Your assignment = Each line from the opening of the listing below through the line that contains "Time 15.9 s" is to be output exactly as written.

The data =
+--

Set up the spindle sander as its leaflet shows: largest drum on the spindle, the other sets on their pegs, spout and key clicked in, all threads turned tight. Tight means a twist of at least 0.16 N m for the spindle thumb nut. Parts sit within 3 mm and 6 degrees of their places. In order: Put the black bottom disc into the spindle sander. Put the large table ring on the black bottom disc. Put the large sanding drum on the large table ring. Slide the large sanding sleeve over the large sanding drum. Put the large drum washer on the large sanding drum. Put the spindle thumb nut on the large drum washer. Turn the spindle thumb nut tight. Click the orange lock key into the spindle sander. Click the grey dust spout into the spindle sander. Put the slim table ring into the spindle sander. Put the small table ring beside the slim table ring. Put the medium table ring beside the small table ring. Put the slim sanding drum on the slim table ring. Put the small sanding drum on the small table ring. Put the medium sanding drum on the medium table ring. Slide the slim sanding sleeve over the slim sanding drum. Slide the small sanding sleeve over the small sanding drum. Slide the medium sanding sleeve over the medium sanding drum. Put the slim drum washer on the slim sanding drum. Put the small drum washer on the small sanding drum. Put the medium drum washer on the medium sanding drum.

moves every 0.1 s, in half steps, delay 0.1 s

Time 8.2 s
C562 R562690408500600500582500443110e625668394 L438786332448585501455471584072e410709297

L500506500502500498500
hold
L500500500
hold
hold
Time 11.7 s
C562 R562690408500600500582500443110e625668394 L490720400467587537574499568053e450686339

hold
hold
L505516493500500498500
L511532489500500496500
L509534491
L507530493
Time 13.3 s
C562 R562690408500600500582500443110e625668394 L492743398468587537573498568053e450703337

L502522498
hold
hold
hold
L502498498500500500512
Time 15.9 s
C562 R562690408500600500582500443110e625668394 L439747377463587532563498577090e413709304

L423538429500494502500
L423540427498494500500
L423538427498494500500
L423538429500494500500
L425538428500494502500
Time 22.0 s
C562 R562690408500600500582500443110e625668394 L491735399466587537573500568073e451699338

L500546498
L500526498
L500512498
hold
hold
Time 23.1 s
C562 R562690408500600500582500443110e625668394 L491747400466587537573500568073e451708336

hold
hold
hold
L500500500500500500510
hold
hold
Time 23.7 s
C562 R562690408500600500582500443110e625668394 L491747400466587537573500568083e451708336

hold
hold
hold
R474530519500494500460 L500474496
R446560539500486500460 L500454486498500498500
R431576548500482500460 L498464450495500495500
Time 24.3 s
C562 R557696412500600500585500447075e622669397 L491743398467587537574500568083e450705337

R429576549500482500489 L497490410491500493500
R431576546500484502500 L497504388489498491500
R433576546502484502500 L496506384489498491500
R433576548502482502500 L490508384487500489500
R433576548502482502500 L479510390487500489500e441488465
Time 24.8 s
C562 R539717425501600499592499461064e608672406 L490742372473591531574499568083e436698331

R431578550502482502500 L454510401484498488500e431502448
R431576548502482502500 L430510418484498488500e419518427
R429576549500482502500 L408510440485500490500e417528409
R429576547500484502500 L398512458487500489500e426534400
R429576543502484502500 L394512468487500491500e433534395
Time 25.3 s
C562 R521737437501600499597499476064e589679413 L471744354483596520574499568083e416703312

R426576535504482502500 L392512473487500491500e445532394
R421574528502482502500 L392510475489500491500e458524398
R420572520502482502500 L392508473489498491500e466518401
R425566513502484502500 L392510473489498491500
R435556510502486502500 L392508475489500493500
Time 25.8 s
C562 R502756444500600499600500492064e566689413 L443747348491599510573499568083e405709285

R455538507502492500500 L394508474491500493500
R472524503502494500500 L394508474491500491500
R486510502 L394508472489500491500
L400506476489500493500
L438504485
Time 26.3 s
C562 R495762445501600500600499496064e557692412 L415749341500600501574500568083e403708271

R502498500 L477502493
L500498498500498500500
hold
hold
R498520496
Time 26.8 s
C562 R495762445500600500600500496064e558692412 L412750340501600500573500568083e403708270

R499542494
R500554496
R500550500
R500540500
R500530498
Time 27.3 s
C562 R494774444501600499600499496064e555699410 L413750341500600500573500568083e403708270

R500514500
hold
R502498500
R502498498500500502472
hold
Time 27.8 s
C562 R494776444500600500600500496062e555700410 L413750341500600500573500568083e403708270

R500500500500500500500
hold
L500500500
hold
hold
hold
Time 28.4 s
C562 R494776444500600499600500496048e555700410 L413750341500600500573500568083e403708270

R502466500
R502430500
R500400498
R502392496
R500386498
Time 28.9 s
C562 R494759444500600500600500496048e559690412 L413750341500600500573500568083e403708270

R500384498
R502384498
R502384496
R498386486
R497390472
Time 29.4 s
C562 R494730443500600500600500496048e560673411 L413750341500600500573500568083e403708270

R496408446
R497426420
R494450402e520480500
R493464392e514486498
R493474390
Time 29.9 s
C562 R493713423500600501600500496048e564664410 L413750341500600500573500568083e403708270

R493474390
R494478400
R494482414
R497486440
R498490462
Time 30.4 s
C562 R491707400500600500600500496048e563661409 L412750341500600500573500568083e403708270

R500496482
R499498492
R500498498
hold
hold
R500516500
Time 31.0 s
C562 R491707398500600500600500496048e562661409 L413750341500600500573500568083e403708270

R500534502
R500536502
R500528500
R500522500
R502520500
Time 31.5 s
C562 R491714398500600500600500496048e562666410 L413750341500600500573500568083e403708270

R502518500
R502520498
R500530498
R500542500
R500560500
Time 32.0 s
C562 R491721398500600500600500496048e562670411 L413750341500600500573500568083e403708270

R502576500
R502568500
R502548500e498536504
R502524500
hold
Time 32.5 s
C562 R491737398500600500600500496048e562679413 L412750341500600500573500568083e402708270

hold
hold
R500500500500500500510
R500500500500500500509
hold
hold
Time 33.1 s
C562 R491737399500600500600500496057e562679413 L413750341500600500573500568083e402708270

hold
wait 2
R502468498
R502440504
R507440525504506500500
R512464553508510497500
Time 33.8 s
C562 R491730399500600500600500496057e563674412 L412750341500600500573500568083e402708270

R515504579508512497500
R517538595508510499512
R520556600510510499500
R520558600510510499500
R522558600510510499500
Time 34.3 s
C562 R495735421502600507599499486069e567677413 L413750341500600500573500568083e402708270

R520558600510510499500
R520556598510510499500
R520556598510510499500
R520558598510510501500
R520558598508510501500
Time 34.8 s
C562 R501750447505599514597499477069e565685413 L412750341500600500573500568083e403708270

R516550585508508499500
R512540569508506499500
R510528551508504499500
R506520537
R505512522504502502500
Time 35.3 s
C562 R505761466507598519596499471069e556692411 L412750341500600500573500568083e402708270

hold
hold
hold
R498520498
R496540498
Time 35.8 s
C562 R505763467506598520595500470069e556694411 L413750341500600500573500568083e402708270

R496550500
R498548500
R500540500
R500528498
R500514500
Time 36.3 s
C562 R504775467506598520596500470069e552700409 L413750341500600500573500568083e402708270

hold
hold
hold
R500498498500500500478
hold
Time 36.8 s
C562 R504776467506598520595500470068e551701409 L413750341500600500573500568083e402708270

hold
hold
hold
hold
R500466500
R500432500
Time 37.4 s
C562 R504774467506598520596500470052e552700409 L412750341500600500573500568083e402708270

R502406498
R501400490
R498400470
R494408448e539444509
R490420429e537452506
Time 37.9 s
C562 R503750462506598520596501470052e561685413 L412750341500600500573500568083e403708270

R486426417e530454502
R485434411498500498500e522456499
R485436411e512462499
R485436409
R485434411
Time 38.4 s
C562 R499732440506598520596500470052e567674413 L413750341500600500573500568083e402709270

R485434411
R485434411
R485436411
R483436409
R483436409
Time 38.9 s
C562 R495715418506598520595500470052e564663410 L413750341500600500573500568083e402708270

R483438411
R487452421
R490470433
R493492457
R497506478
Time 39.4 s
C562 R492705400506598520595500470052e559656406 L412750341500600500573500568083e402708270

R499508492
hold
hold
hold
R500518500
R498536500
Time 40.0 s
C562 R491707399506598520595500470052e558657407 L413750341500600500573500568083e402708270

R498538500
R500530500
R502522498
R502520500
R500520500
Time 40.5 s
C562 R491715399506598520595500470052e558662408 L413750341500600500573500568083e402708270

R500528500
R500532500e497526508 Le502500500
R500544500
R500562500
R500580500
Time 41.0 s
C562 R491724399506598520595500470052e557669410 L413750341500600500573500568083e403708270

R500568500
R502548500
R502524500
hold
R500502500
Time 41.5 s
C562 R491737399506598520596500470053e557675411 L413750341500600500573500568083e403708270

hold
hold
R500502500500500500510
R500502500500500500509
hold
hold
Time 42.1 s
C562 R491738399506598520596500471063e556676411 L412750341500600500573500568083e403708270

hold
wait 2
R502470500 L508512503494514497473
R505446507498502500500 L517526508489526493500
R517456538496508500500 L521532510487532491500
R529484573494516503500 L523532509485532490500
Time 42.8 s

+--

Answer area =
Set up the spindle sander as its leaflet shows: largest drum on the spindle, the other sets on their pegs, spout and key clicked in, all threads turned tight. Tight means a twist of at least 0.16 N m for the spindle thumb nut. Parts sit within 3 mm and 6 degrees of their places. In order: Put the black bottom disc into the spindle sander. Put the large table ring on the black bottom disc. Put the large sanding drum on the large table ring. Slide the large sanding sleeve over the large sanding drum. Put the large drum washer on the large sanding drum. Put the spindle thumb nut on the large drum washer. Turn the spindle thumb nut tight. Click the orange lock key into the spindle sander. Click the grey dust spout into the spindle sander. Put the slim table ring into the spindle sander. Put the small table ring beside the slim table ring. Put the medium table ring beside the small table ring. Put the slim sanding drum on the slim table ring. Put the small sanding drum on the small table ring. Put the medium sanding drum on the medium table ring. Slide the slim sanding sleeve over the slim sanding drum. Slide the small sanding sleeve over the small sanding drum. Slide the medium sanding sleeve over the medium sanding drum. Put the slim drum washer on the slim sanding drum. Put the small drum washer on the small sanding drum. Put the medium drum washer on the medium sanding drum.

moves every 0.1 s, in half steps, delay 0.1 s

Time 8.2 s
C562 R562690408500600500582500443110e625668394 L438786332448585501455471584072e410709297

L500506500502500498500
hold
L500500500
hold
hold
Time 11.7 s
C562 R562690408500600500582500443110e625668394 L490720400467587537574499568053e450686339

hold
hold
L505516493500500498500
L511532489500500496500
L509534491
L507530493
Time 13.3 s
C562 R562690408500600500582500443110e625668394 L492743398468587537573498568053e450703337

L502522498
hold
hold
hold
L502498498500500500512
Time 15.9 s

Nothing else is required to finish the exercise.